To do that, you can use either ndmpcopy or lun copy commands to perform the first stage. And if you want to restore only some files from an old version of the LUN from a snapshot, you need to map that copy to a host and copy required data back to active LUN.

Application consistent storage snapshots 

Why do you need application consistency in the first place? Sometimes, in an environment like the NAS file share with doc files, etc., you do not need that at all. But if you are using applications like Oracle DB, MS SQL or VMWare you’d better have application consistency. Imagine you have a Windows machine and you are pulling hard drive while Windows is running, let’s forget for a moment that your Windows will stop working, this is not the point here, and let’s focus on data protection side of that. The same happens when you are creating a storage snapshot, data captured in that snapshot will be similarly not complete. Will the pulled off hard drive be a proper copy of your data? Kind of, right? Because some of the data will be lost in host memory and your FS probably will not be consistent, and even though you’ll be able to restore logged file system, your application data will be damaged in a way it hard to restore, because against of the data lost from host memory. Similarly, snapshots will contain probably damaged FS, if you try to restore from such a copy, your Windows might not start, or it might start after FS recheck, but your applications especially Data Bases definitely will not like such a backup. Why? Because most probably you’ll get your File System corrupted because applications and OS which were running on your machine didn’t have a chance to destage data from memory to your hard drive. So, you need someone who will prepare your OS & applications to create a backup. As you may know, application consistent storage hardware snapshots can be created by backup software like Veeam, Commvault, and many others, or you even can trigger a storage snapshot creation yourself with relatively simple Ansible or PowerShell script. Also, you can do application-consistent snapshots with free NetApp SnapCreator software framework, unlike SnapCenter, it does not have a simplistic and straight-forward application GUI wizards which help to walk you through with the process of integration with your app. Most times, you have to write a simple script for your application to benefit online & application-consistent snapshots, another downside that SnapCreator is not officially supported software. But at the end of the day, it is relatively easy setup, and it will definitely pay you off once you finish setting up.
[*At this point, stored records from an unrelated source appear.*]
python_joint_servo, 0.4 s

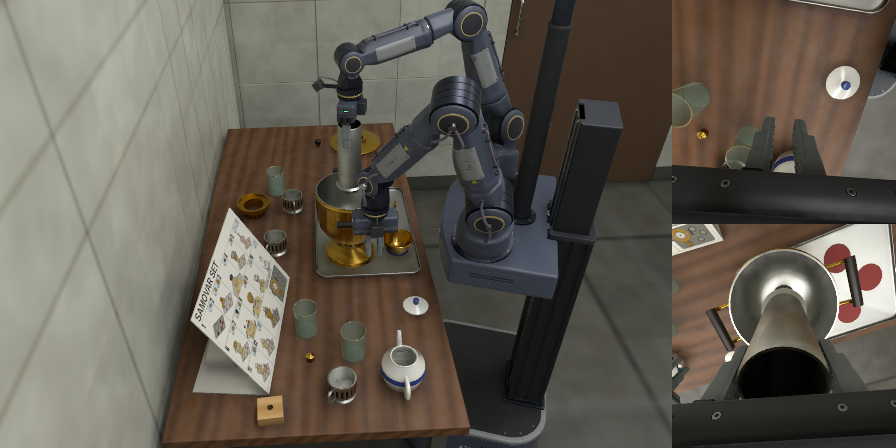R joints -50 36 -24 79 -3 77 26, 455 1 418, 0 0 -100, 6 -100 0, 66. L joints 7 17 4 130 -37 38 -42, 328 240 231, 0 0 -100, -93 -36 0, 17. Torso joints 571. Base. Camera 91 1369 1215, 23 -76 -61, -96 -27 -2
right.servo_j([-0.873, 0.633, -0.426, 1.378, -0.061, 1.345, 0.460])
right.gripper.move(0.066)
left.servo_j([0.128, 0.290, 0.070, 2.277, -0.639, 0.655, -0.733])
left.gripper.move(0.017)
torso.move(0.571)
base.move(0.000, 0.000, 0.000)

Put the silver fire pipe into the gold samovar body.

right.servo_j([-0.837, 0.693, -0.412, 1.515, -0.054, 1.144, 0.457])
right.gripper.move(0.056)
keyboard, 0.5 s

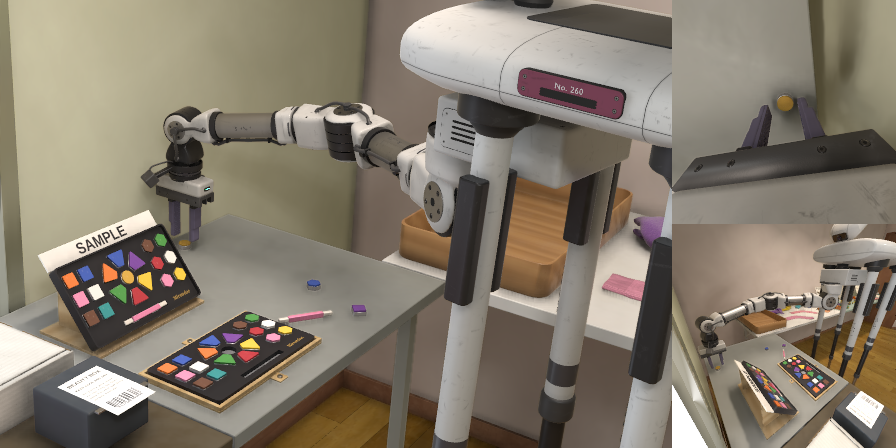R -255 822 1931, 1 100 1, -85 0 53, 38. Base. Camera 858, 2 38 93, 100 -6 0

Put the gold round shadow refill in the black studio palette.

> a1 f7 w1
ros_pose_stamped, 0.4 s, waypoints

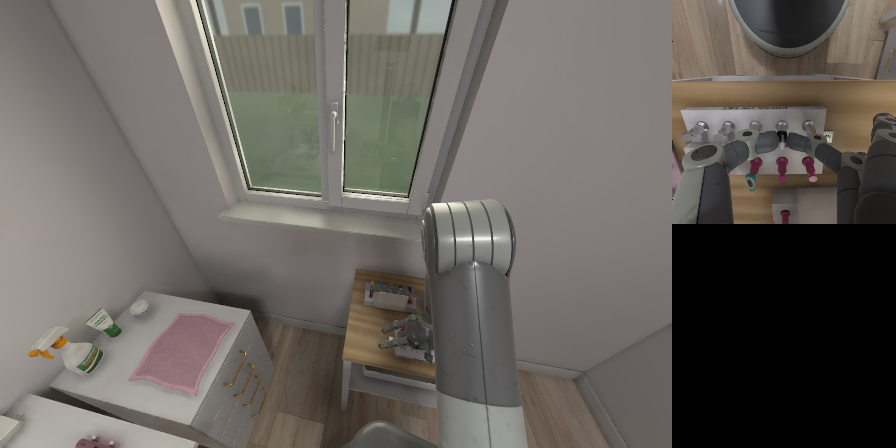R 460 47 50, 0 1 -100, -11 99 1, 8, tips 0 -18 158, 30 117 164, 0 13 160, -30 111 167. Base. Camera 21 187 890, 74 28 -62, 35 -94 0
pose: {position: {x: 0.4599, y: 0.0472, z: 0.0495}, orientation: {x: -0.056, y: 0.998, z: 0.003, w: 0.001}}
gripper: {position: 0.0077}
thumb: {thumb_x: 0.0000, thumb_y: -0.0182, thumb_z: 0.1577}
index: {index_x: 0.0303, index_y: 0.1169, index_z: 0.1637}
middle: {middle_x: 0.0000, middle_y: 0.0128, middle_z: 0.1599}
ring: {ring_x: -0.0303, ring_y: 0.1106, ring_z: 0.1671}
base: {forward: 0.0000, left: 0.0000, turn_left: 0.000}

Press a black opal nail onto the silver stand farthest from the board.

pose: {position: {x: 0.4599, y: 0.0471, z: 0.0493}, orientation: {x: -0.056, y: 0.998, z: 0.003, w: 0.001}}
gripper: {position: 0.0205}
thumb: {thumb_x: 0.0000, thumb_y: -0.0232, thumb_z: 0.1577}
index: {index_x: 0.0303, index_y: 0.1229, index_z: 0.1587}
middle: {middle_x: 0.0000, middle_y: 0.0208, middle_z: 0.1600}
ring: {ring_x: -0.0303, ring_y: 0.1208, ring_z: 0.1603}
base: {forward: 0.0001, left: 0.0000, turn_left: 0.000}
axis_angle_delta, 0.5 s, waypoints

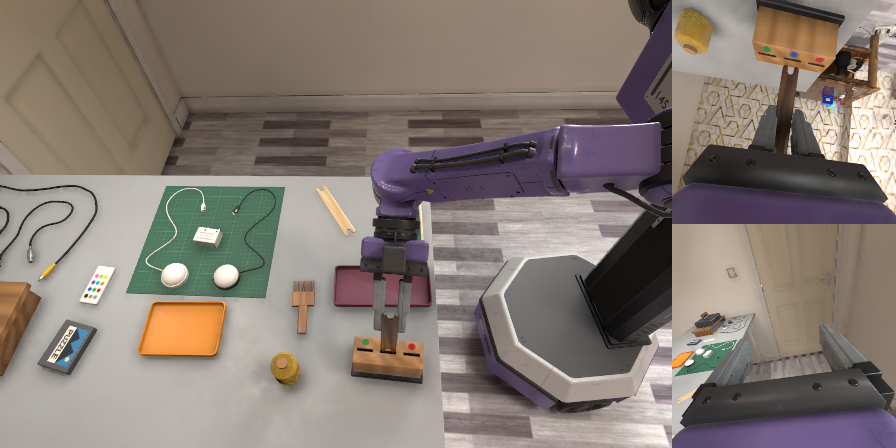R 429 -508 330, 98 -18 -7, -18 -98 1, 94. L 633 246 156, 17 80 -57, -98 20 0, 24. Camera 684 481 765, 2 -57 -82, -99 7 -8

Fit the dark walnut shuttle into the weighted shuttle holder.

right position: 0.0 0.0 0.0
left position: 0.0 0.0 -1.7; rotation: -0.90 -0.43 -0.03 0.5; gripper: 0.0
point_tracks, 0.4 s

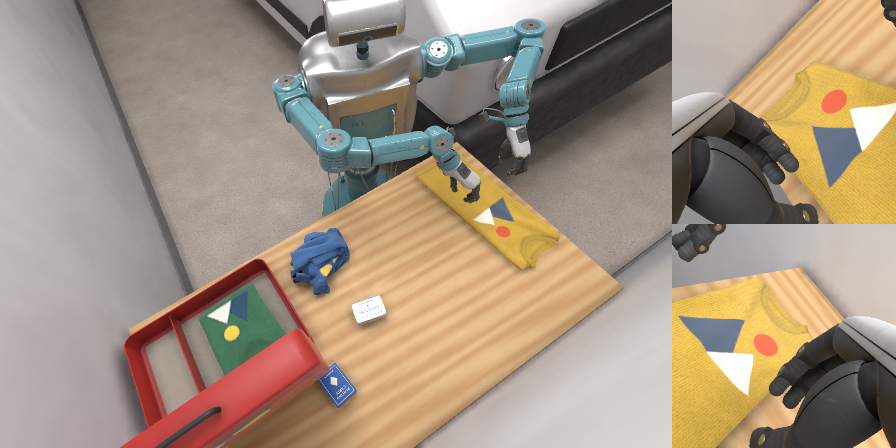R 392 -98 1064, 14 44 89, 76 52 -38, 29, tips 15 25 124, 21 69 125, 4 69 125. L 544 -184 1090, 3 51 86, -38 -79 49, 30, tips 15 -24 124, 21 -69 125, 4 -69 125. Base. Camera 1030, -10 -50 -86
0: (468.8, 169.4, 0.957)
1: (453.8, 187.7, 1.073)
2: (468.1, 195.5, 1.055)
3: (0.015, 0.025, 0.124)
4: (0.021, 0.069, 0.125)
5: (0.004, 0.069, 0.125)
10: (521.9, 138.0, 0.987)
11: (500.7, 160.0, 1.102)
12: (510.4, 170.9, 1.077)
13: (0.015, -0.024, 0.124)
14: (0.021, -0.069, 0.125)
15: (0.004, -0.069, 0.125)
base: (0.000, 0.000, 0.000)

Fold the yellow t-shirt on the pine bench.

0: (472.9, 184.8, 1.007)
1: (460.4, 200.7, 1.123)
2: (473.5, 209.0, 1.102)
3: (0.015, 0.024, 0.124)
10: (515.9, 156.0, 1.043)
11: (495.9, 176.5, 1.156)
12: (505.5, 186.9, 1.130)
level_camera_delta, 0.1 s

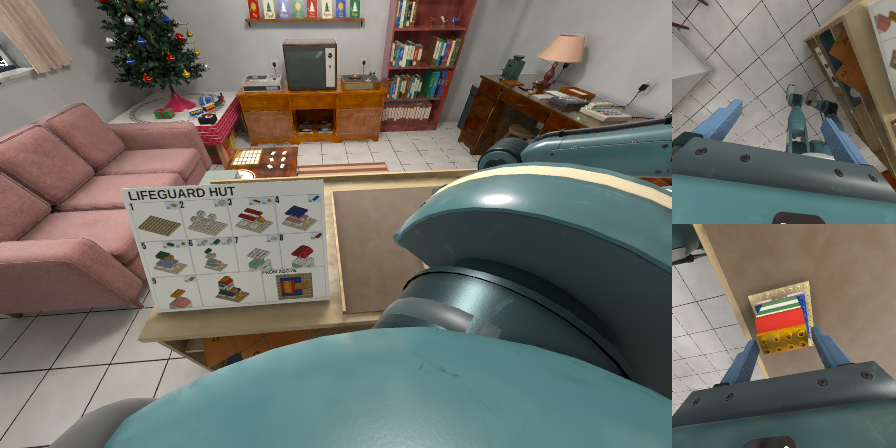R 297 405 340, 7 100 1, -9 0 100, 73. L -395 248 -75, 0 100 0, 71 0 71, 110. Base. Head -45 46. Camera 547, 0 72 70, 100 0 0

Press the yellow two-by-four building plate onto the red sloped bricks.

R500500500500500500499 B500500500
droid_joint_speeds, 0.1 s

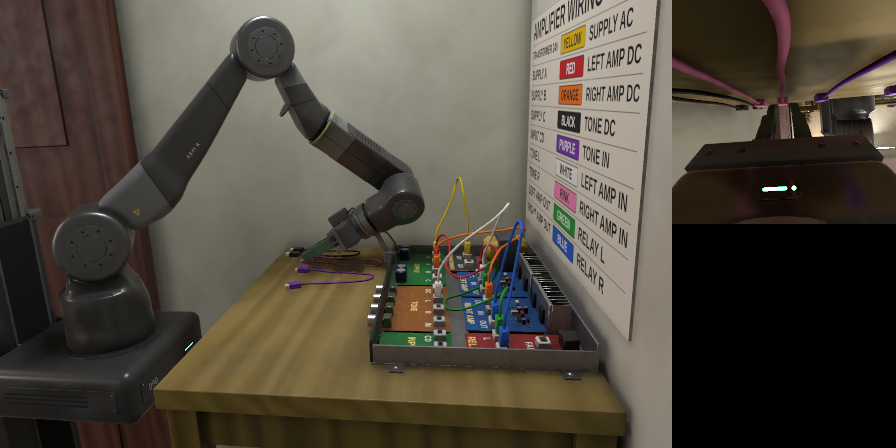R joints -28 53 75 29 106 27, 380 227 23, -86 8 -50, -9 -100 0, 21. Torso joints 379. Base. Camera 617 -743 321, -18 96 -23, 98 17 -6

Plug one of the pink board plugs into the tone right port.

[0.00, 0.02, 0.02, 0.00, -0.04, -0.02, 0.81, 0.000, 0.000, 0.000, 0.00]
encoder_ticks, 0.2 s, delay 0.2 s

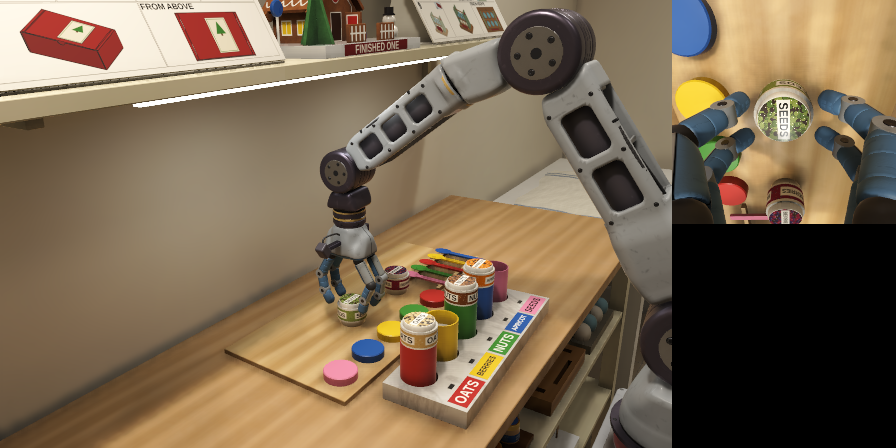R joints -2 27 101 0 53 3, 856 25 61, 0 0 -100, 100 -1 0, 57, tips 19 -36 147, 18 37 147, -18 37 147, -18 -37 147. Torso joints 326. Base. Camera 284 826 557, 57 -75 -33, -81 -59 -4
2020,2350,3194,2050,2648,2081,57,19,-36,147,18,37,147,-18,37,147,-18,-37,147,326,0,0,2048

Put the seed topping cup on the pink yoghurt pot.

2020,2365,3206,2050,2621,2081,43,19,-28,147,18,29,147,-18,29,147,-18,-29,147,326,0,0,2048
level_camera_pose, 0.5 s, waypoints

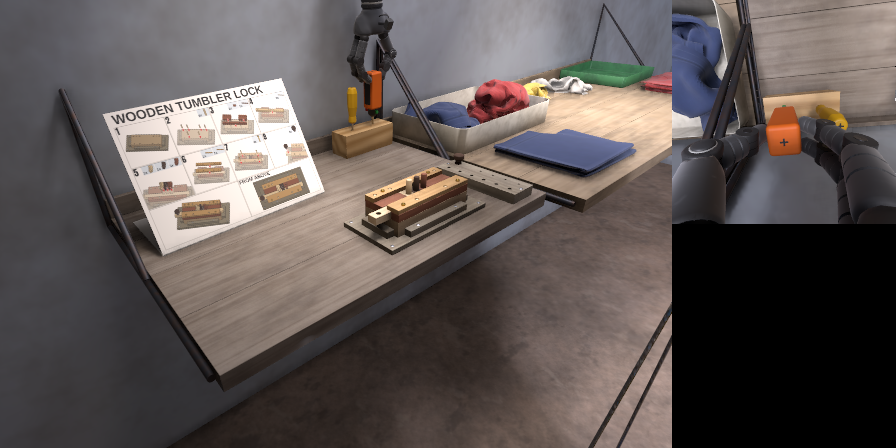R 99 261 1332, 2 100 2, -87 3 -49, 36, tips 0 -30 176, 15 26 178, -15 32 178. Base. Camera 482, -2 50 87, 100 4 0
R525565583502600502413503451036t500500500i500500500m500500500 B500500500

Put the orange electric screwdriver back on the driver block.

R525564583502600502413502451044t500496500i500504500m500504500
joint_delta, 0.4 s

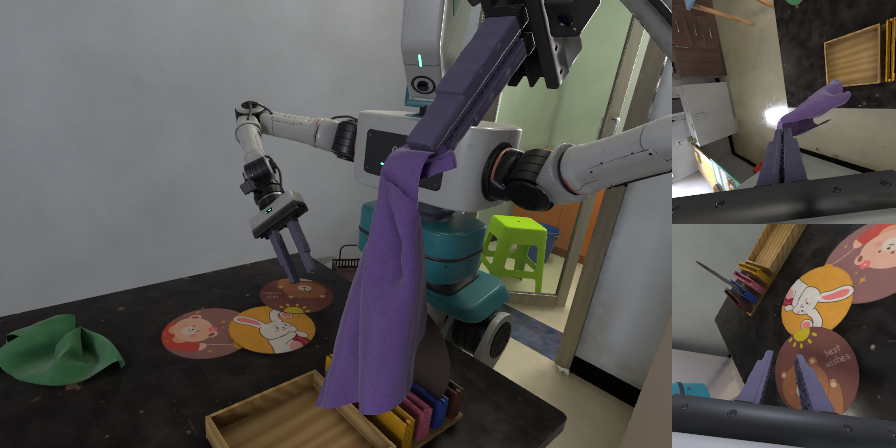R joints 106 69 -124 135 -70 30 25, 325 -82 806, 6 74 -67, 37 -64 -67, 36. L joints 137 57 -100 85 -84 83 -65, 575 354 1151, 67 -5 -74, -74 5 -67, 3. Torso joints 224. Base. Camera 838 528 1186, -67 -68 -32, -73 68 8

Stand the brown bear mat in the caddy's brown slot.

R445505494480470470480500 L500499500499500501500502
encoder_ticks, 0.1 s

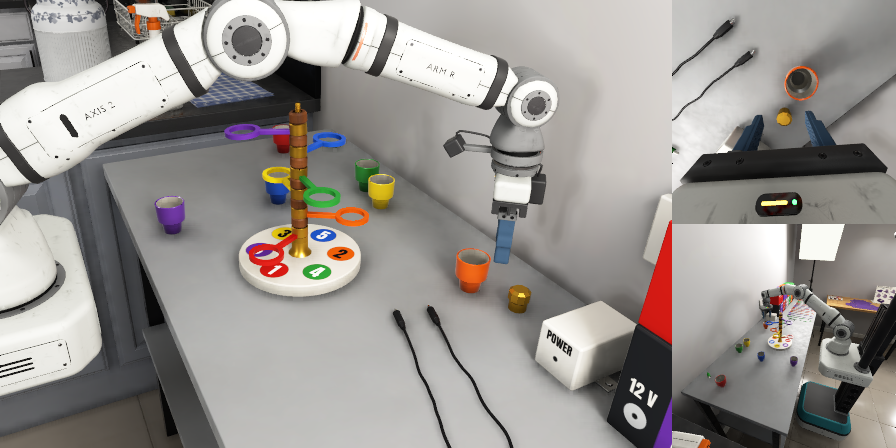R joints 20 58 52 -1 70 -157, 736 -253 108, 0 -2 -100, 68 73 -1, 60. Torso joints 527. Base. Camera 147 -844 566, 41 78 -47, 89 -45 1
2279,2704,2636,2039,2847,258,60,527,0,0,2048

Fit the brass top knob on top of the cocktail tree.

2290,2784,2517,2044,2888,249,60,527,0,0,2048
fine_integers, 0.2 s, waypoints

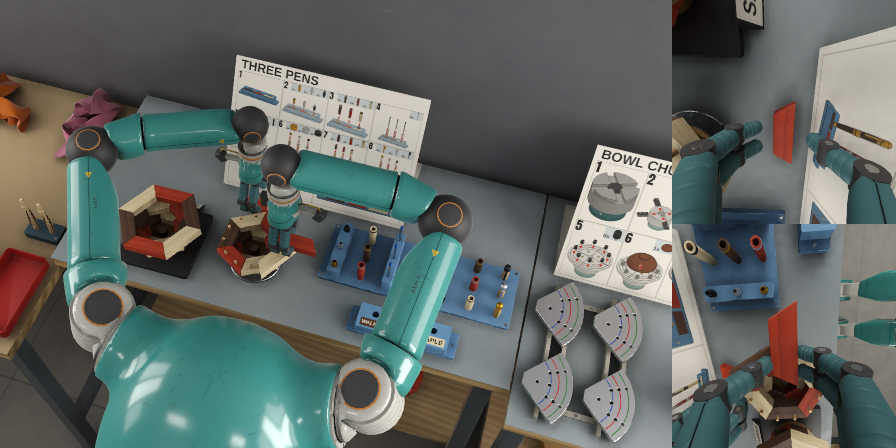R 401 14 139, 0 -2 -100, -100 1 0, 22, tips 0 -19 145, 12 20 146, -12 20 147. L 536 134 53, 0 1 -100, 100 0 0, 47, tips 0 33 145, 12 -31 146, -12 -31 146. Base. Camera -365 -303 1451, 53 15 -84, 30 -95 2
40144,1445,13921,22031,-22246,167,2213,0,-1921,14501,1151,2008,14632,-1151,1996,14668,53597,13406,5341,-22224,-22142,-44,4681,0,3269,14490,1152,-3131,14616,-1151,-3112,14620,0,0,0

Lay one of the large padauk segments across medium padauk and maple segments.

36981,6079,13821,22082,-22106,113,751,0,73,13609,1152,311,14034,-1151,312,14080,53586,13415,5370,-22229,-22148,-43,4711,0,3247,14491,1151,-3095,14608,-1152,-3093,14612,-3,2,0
List of other software features available in Basic software

This Basic ONTAP functionality also might be useful: 

  • Horizontal scaling, nod-disruptive operations such as online volume & LUN migration, non-disruptive upgrade with adding new nodes to the cluster
  • API automation
  • FPolicy file screening
  • Create snapshots to improve RPO
  • Storage efficiencies: Deduplication, Compression, Compaction
  • By default ONTAP deduplicate data across active file system and all the snapshots on the volume. Savings from the snapshot data sharing is a magnitude of number of snapshots: the more snapshots you have, the more savings you’ll have
  • Storage Multi-Tenancy
  • QoS Maximum
  • External key manager for Encryption
  • Host-based MAX Data software which works with ONTAP & SAN protocols
  • You can buy FlexArray license to virtualize 3rd party storage systems
  • If you have an All Flash system, then you can purchase additional FabricPool license which is useful especially with snapshots, because it is destaged cold data to cheap storage like AWS S3, Google Cloud, Azure Blob, IBM Cloud, Alibaba Cloud or on-premise StorageGRID system, etc.

Summary

Even Basic software has a reach functionality on your ONTAP system, you definitely should use NetApp snapshots, and set up application integration to make your snapshot application consistent. With hardware NetApp storage snapshots, you can have 1023 snapshots per volume, create them as fast as you need without sacrificing storage performance, so snapshots will increase your RPO. Application consistency with SnapCreator or any other 3rd party backup software will build confidence that all the snapshots can be restorable when needed.

ONTAP and ESXi 6.х tuning

This article will be useful to those who own an ONTAP system and ESXi environment.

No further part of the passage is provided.